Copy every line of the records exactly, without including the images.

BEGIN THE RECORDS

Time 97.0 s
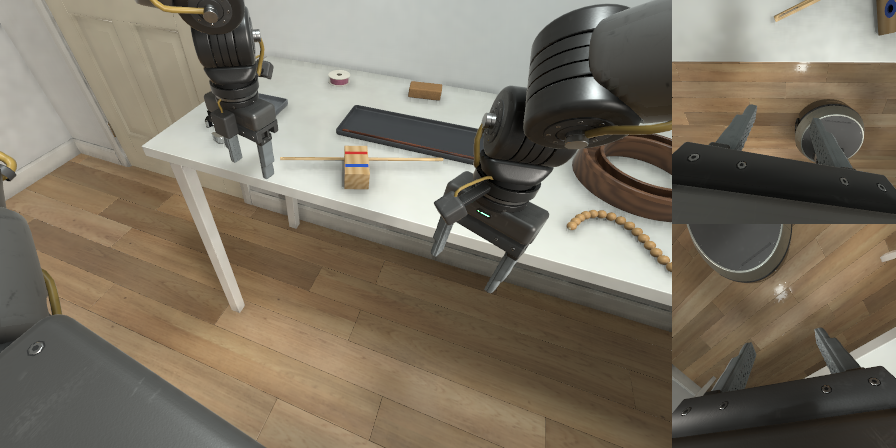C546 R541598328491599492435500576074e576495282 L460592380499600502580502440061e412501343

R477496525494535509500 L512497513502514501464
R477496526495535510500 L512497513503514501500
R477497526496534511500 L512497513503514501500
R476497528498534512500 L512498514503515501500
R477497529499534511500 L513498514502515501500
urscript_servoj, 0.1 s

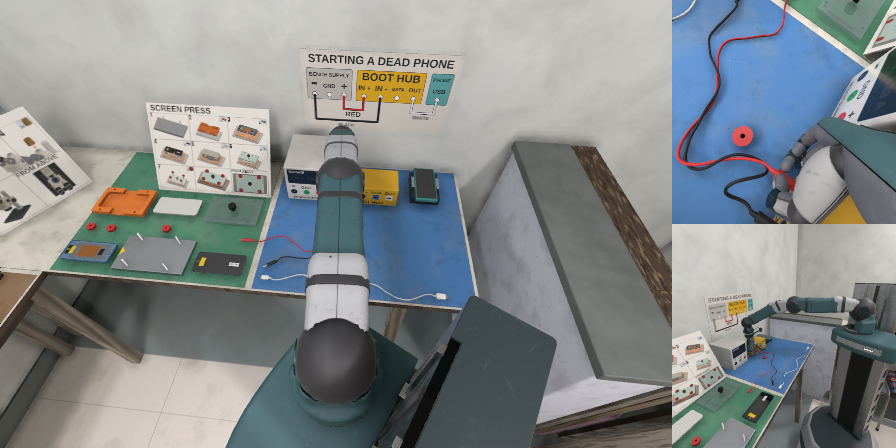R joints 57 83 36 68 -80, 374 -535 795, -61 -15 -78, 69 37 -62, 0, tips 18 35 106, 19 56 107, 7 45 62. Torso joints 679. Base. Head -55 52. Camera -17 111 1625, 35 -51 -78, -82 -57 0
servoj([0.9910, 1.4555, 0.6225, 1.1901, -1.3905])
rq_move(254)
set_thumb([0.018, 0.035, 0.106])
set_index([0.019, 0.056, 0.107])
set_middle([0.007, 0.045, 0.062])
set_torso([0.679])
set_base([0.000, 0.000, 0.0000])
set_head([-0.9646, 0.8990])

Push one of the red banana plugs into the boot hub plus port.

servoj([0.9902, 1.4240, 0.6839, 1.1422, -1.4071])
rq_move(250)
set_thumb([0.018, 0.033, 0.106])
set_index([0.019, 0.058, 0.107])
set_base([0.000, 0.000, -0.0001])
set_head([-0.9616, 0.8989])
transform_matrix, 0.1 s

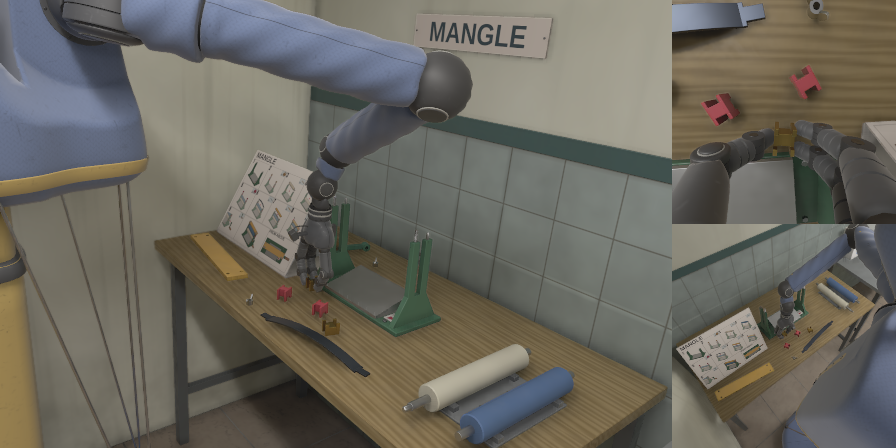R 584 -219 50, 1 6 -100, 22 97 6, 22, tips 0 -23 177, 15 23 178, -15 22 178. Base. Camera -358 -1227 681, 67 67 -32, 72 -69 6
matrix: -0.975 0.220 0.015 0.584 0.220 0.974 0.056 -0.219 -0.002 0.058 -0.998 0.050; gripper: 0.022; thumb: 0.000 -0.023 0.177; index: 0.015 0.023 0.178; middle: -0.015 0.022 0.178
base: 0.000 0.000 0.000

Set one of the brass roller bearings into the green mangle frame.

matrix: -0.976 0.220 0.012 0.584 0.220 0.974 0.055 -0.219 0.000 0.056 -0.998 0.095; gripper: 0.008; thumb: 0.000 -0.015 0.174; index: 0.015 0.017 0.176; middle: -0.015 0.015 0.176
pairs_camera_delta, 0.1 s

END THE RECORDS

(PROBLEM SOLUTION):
Time 97.0 s
C546 R541598328491599492435500576074e576495282 L460592380499600502580502440061e412501343

R477496525494535509500 L512497513502514501464
R477496526495535510500 L512497513503514501500
R477497526496534511500 L512497513503514501500
R476497528498534512500 L512498514503515501500
R477497529499534511500 L513498514502515501500
urscript_servoj, 0.1 s

R joints 57 83 36 68 -80, 374 -535 795, -61 -15 -78, 69 37 -62, 0, tips 18 35 106, 19 56 107, 7 45 62. Torso joints 679. Base. Head -55 52. Camera -17 111 1625, 35 -51 -78, -82 -57 0
servoj([0.9910, 1.4555, 0.6225, 1.1901, -1.3905])
rq_move(254)
set_thumb([0.018, 0.035, 0.106])
set_index([0.019, 0.056, 0.107])
set_middle([0.007, 0.045, 0.062])
set_torso([0.679])
set_base([0.000, 0.000, 0.0000])
set_head([-0.9646, 0.8990])

Push one of the red banana plugs into the boot hub plus port.

servoj([0.9902, 1.4240, 0.6839, 1.1422, -1.4071])
rq_move(250)
set_thumb([0.018, 0.033, 0.106])
set_index([0.019, 0.058, 0.107])
set_base([0.000, 0.000, -0.0001])
set_head([-0.9616, 0.8989])
transform_matrix, 0.1 s

R 584 -219 50, 1 6 -100, 22 97 6, 22, tips 0 -23 177, 15 23 178, -15 22 178. Base. Camera -358 -1227 681, 67 67 -32, 72 -69 6
matrix: -0.975 0.220 0.015 0.584 0.220 0.974 0.056 -0.219 -0.002 0.058 -0.998 0.050; gripper: 0.022; thumb: 0.000 -0.023 0.177; index: 0.015 0.023 0.178; middle: -0.015 0.022 0.178
base: 0.000 0.000 0.000

Set one of the brass roller bearings into the green mangle frame.

matrix: -0.976 0.220 0.012 0.584 0.220 0.974 0.055 -0.219 0.000 0.056 -0.998 0.095; gripper: 0.008; thumb: 0.000 -0.015 0.174; index: 0.015 0.017 0.176; middle: -0.015 0.015 0.176
pairs_camera_delta, 0.1 s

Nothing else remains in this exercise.